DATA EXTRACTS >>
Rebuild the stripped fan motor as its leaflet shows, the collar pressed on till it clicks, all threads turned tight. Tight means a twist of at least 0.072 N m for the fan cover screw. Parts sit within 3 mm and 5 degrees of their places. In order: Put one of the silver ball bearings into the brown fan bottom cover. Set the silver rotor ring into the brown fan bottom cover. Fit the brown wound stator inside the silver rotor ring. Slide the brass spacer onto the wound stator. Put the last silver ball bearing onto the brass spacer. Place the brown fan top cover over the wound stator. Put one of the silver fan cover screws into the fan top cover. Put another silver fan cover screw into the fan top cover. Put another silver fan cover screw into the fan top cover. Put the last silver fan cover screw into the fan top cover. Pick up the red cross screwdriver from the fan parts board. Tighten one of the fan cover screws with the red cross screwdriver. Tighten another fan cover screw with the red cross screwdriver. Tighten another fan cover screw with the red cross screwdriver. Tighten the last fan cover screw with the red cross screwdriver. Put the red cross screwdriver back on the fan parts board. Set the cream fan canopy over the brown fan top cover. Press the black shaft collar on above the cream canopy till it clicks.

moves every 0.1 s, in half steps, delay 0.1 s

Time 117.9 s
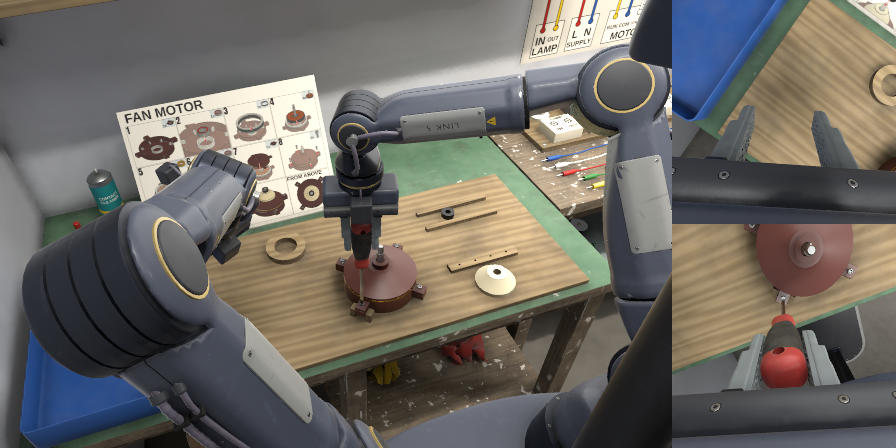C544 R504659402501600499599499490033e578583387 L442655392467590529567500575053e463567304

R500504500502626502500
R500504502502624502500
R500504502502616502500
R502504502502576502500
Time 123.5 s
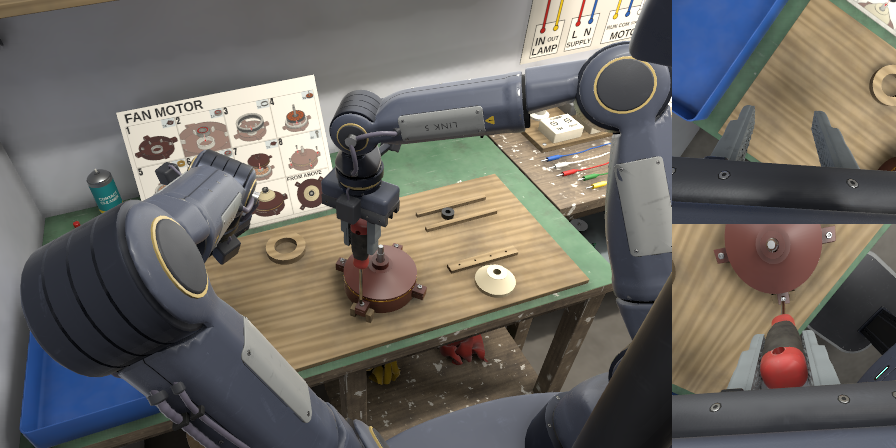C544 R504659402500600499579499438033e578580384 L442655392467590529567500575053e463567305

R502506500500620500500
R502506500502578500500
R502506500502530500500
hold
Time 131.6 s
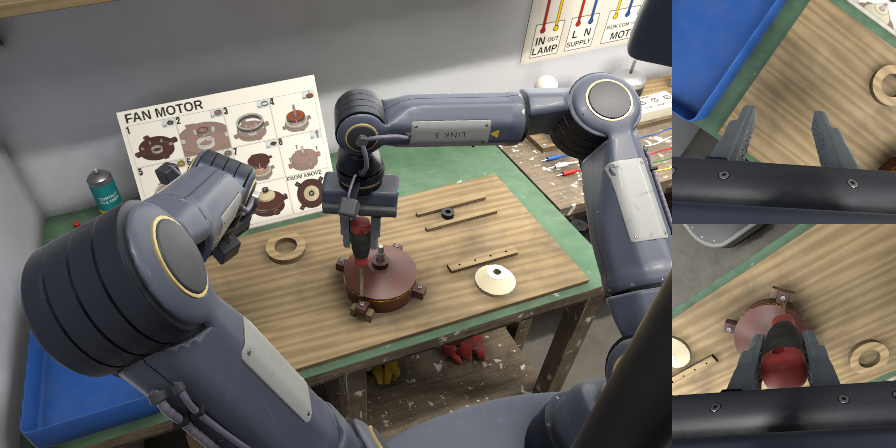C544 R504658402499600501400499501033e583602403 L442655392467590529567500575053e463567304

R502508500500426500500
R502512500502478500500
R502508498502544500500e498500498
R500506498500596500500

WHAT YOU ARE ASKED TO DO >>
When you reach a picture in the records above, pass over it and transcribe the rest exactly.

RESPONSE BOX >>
Rebuild the stripped fan motor as its leaflet shows, the collar pressed on till it clicks, all threads turned tight. Tight means a twist of at least 0.072 N m for the fan cover screw. Parts sit within 3 mm and 5 degrees of their places. In order: Put one of the silver ball bearings into the brown fan bottom cover. Set the silver rotor ring into the brown fan bottom cover. Fit the brown wound stator inside the silver rotor ring. Slide the brass spacer onto the wound stator. Put the last silver ball bearing onto the brass spacer. Place the brown fan top cover over the wound stator. Put one of the silver fan cover screws into the fan top cover. Put another silver fan cover screw into the fan top cover. Put another silver fan cover screw into the fan top cover. Put the last silver fan cover screw into the fan top cover. Pick up the red cross screwdriver from the fan parts board. Tighten one of the fan cover screws with the red cross screwdriver. Tighten another fan cover screw with the red cross screwdriver. Tighten another fan cover screw with the red cross screwdriver. Tighten the last fan cover screw with the red cross screwdriver. Put the red cross screwdriver back on the fan parts board. Set the cream fan canopy over the brown fan top cover. Press the black shaft collar on above the cream canopy till it clicks.

moves every 0.1 s, in half steps, delay 0.1 s

Time 117.9 s
C544 R504659402501600499599499490033e578583387 L442655392467590529567500575053e463567304

R500504500502626502500
R500504502502624502500
R500504502502616502500
R502504502502576502500
Time 123.5 s
C544 R504659402500600499579499438033e578580384 L442655392467590529567500575053e463567305

R502506500500620500500
R502506500502578500500
R502506500502530500500
hold
Time 131.6 s
C544 R504658402499600501400499501033e583602403 L442655392467590529567500575053e463567304

R502508500500426500500
R502512500502478500500
R502508498502544500500e498500498
R500506498500596500500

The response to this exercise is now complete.